The report states that because GW uses community service in its advertisements for prospective students, like in its “Classroom, City, Campus” admissions motto, there should be more of an emphasis on service-learning at GW.
“Many (students) have expressed dismay that more classes do not offer Service-Learning opportunities,” the report said.
Thirty-six faculty members in 21 departments incorporate service-learning into their classes, representatives from the University said. Dr. Phyllis Mentzell Ryder requires the students in her University Writing course to perform community service.
“Service-learning keeps us focused on how academic research can work in the real world and helps students to stay engaged in their research project,” she said.
GW students contributed more than 55,000 hours of service by over 2,500 students, valued at over $1.5 million the last academic year.
Students at American volunteered 64,900 hours of community service last year, and Boston University students volunteered 75,000 community service hours, according to community service centers in those universities. Georgetown students spent a total of 30,000 hours volunteering.

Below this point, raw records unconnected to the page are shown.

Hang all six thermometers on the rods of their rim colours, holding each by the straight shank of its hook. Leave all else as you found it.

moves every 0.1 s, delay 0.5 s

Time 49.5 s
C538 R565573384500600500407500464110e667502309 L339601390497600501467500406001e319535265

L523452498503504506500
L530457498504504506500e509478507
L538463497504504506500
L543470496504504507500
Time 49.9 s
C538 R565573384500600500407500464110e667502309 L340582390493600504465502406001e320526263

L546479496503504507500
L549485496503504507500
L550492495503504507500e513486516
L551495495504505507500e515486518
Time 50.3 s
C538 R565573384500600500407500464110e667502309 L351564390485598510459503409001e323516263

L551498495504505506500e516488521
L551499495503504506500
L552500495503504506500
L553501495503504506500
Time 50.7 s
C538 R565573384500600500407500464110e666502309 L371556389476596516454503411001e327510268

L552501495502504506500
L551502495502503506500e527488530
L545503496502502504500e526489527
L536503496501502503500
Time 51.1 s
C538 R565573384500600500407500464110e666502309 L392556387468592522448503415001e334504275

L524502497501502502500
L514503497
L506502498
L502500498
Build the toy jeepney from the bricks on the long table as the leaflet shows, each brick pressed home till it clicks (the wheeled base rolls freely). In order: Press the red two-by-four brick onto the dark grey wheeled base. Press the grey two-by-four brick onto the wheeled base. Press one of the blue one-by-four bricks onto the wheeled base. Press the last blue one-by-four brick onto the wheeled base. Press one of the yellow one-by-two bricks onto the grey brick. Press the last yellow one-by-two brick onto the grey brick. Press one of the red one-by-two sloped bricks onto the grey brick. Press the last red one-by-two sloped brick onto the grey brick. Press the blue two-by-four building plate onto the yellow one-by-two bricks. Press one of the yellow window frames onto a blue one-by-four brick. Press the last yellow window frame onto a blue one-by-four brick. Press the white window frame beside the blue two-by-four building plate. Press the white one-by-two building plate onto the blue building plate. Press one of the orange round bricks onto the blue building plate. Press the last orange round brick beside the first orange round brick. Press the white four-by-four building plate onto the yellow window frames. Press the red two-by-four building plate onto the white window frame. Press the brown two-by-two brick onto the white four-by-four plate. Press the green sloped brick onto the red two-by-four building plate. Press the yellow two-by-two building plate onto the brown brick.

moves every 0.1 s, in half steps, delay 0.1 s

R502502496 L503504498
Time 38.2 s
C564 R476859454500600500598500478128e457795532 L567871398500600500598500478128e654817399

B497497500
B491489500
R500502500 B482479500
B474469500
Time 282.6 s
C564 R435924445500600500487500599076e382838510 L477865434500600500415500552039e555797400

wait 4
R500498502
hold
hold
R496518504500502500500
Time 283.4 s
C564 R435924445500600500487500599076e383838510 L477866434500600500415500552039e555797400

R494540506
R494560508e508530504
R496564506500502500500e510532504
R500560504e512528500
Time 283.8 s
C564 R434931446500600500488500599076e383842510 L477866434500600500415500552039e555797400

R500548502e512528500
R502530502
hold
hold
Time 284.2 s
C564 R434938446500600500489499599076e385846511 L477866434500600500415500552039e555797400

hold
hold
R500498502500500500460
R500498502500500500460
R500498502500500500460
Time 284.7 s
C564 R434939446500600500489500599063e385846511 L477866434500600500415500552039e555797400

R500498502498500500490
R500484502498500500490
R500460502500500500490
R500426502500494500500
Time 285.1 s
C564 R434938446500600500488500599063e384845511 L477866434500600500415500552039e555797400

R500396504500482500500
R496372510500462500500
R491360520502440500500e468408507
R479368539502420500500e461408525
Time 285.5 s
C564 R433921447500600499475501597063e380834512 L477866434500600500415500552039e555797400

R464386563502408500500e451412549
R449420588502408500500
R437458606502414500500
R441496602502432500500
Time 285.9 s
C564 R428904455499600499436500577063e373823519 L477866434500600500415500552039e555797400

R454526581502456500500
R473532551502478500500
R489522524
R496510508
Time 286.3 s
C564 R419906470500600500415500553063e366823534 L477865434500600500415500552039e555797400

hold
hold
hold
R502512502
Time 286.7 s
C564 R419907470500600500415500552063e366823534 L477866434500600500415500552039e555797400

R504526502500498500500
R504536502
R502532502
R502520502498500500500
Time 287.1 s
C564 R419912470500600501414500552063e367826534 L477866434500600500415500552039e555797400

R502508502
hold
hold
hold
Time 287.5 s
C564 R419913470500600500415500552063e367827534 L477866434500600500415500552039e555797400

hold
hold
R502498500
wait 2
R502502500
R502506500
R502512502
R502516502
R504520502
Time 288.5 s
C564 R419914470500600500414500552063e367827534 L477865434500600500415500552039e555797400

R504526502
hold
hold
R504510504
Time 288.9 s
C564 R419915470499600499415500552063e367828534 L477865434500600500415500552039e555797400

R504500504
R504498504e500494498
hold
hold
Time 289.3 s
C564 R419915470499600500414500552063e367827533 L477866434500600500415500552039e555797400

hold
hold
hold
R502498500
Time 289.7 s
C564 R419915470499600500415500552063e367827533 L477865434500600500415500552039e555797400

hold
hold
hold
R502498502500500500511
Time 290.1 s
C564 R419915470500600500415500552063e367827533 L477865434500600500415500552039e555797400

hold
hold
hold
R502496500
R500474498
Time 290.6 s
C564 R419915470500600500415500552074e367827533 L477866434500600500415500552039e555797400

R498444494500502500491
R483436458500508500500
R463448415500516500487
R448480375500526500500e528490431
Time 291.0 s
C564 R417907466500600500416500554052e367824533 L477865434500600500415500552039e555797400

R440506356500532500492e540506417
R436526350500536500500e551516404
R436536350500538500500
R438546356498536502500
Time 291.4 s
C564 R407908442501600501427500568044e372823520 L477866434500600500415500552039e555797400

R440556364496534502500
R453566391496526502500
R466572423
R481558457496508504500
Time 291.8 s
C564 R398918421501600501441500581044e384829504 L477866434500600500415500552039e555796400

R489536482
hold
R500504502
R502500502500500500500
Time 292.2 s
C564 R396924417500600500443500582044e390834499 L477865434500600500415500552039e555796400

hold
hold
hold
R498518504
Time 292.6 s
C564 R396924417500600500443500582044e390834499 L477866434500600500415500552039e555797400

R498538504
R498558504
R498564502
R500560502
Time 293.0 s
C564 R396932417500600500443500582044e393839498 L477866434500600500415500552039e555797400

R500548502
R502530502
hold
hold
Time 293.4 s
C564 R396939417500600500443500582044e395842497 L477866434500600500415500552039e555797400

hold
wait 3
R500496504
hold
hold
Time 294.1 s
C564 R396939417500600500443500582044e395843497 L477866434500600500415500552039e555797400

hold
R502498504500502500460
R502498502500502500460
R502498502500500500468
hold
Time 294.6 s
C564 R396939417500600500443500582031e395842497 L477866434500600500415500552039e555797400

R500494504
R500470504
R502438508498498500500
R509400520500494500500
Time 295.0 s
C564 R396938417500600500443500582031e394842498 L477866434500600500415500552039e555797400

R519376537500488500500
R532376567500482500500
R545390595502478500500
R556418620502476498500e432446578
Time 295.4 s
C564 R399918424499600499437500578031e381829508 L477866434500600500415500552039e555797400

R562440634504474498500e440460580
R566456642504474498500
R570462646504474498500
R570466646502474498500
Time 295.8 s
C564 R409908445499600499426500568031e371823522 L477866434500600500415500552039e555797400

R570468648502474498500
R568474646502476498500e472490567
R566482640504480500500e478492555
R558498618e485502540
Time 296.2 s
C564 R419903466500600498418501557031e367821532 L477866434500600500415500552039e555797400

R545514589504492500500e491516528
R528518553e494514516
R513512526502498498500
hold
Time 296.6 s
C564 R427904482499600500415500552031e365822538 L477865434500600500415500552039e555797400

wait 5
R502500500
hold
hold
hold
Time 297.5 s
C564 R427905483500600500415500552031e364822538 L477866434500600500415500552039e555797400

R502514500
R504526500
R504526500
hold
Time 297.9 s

In 2006, GW was ranked number one in the country for producing the most Peace Corps volunteers of any mid-sized college or university. In 2005, GW was ranked No. 4 in the country for our dedication to service by the Washington Monthly College Guide, and was also featured as a national model for civic engagement by Colleges with a Conscience, which is published by the Princeton Review.
“I think that as the OCS has grown and information about service learning has been more readily available, it has become more popular within teaching,” said sophomore Amanda Formica, service learning assistant to OCS. “This and the administration taking an active interest in service learning all raise awareness on campus,”
Junior Amy Dorfman, a human services major, said students need to see D.C. as not just a political hub, but also a city with social problems.
“I think that it (community service) helps us become a better community partner,” she said. “While D.C. may be the center of the national political power, it is also a community with large problems of racial, economic, and social injustice, poverty, domestic violence. Sometimes we forget that we’re living in a community with domestic and national issues.”